Three-tier tokens, no exceptions
Primitive holds raw values, semantic holds roles, component holds per-component tokens that reference semantics. Components never touch primitives. The non-negotiable rule: no hex, no raw pixel, no hard-coded string in any component file.
Generate the docs from the code, so they can't drift
A design system dies the day its docs drift from its code, so I removed the possibility. The .less is the single source of truth: a build script resolves the alias chain and emits the JSON and CSS that drive a live docs site, and Figma variable names mirror the .less names. Change the .less and everything follows. Hand-maintained docs always lose; generated docs stay honest with zero discipline required.
One vocabulary for “selected”
“Selected” now has exactly one language across the whole system. No component invents its own. The drift I started the audit with is now structurally impossible.
39 components. Each one is not done until it passes.
The before/after is concrete. The button went from one documented variant and no states to five variants across six states, fully tokenised. Icons went from a plugin screenshot to a 40-plus set with an engineering migration map. Every change carries its reason in the doc.
The docs are a live site, not Figma pages that drift. This is the button component, rendered from rj-tokens-button.less.

Two bars every screen has to clear. I published my own failing score.
I scored my own flows on the same bars and published the 2.4, with the fix plan attached.
- Feature parity against real product requirements
- Task-flow soundness, every state designed
- Cognitive load, microcopy, WCAG 2.2 AA
- A missing P0 feature is an automatic fail
- Restraint, hierarchy, type craft, colour discipline
- Material, depth, motion, imagery, finish
- Would this sit beside Cartier without apology?

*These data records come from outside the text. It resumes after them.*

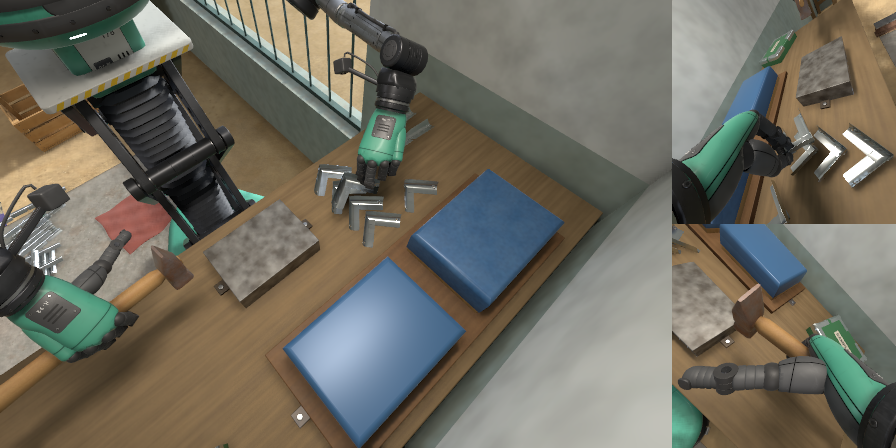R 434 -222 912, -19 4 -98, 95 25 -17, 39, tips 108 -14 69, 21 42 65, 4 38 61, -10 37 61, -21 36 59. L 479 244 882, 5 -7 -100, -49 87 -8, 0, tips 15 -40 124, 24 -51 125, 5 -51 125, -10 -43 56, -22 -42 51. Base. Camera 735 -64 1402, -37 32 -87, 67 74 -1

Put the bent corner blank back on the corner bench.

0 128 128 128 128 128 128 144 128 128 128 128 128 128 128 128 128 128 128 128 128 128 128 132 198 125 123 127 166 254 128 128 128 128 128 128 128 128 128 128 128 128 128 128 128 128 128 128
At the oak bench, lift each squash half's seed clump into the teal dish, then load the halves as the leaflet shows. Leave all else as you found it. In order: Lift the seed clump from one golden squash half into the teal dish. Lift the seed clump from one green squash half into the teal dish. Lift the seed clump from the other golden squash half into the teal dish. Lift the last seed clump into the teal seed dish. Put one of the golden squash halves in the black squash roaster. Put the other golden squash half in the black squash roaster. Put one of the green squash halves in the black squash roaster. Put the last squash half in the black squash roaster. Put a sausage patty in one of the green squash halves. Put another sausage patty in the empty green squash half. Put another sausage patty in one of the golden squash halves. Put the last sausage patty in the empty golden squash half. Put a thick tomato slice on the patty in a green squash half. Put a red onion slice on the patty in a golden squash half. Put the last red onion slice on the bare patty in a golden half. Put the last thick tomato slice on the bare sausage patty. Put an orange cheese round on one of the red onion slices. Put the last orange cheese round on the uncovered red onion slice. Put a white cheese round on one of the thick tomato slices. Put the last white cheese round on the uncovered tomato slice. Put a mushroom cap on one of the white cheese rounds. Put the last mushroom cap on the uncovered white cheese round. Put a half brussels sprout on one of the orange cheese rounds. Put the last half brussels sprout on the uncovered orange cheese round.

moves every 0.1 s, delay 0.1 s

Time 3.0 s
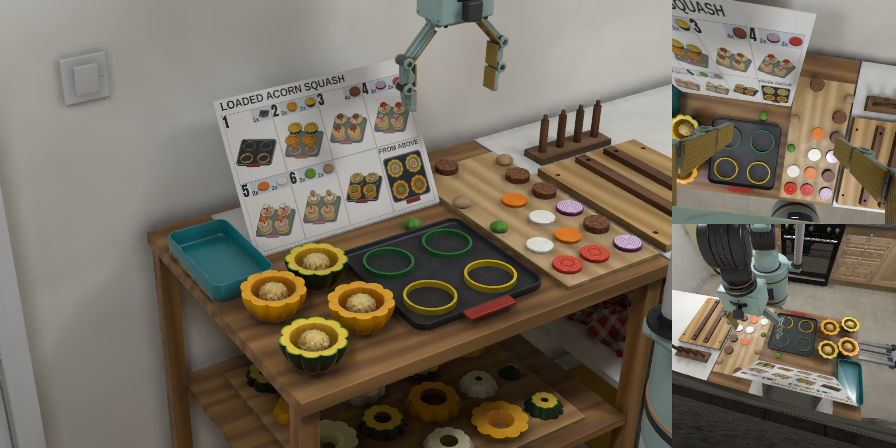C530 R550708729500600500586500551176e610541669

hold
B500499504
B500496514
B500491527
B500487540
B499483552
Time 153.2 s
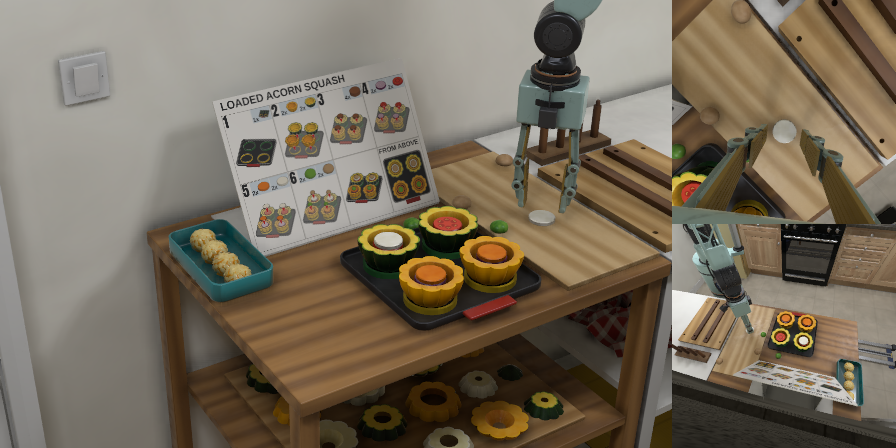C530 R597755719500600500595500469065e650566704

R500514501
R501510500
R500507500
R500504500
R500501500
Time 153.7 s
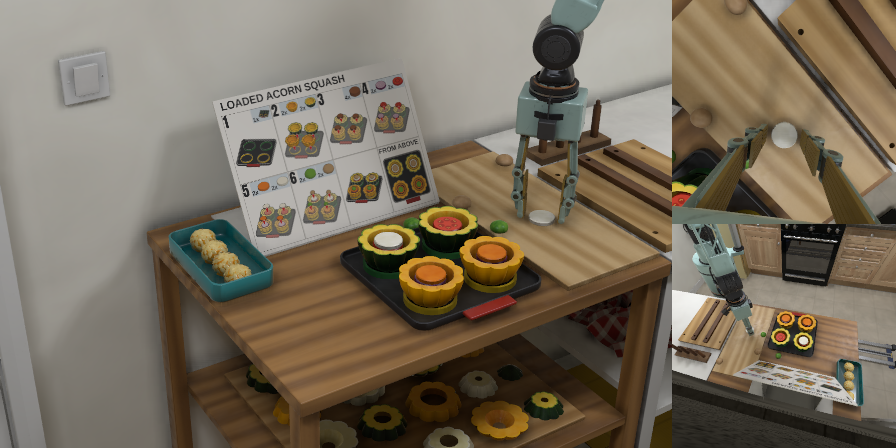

- Average below 4.3 and it goes back
Components are the vocabulary. Flows are the sentences. I rebuilt real Reliance Jewels journeys entirely from documented components, on the phone where most customers are. Then I scored my own flows on the same two bars and published the scorecard with the weak numbers in it: the PDP flow scored 2.4 on UX. I wrote the fix plan in priority order rather than hiding the gap.
The part I'm most willing to show a hiring manager is the scorecard that proves I can't quietly lower my own bar.
A system a machine can build from, without drifting
The whole system in one generated file: token groups, all 39 components with problems, variants, states and rules. Regenerates on every build, so it never drifts.
Explicit, checkable rules. Most are enforced by the same quality gate.
Tells a model to reuse before creating, use only tokens, honour the one active language, and flag a missing token instead of inlining a literal.
A complete system, safe to evolve, legible to a machine
A complete, gate-enforced system a machine can build from, honest about not yet being rolled out.
The hard calls were deliberate. I held tokenisation, state matrices, accessibility and the active language to a non-negotiable bar, and accepted “good enough” on visual flourish so the project could finish. Knowing where not to gold-plate is part of the job.
Honest on adoption: the system is built, not yet rolled out across the live store. That is the next phase, not a claim I am making here.
What I'd do differently
Wire the gate into CI from day one, and measure the AI's correction rate on a genuinely new surface.
If I ran it again, I would wire the gate into CI on the product repo from day one, so a component that breaks token discipline cannot merge. I would run an adoption pass surface by surface against the live store. And I would pressure-test the AI layer harder: have it assemble a genuinely new surface end to end and measure how much I have to correct. That correction rate is the real measure of whether the system works, and I want the number.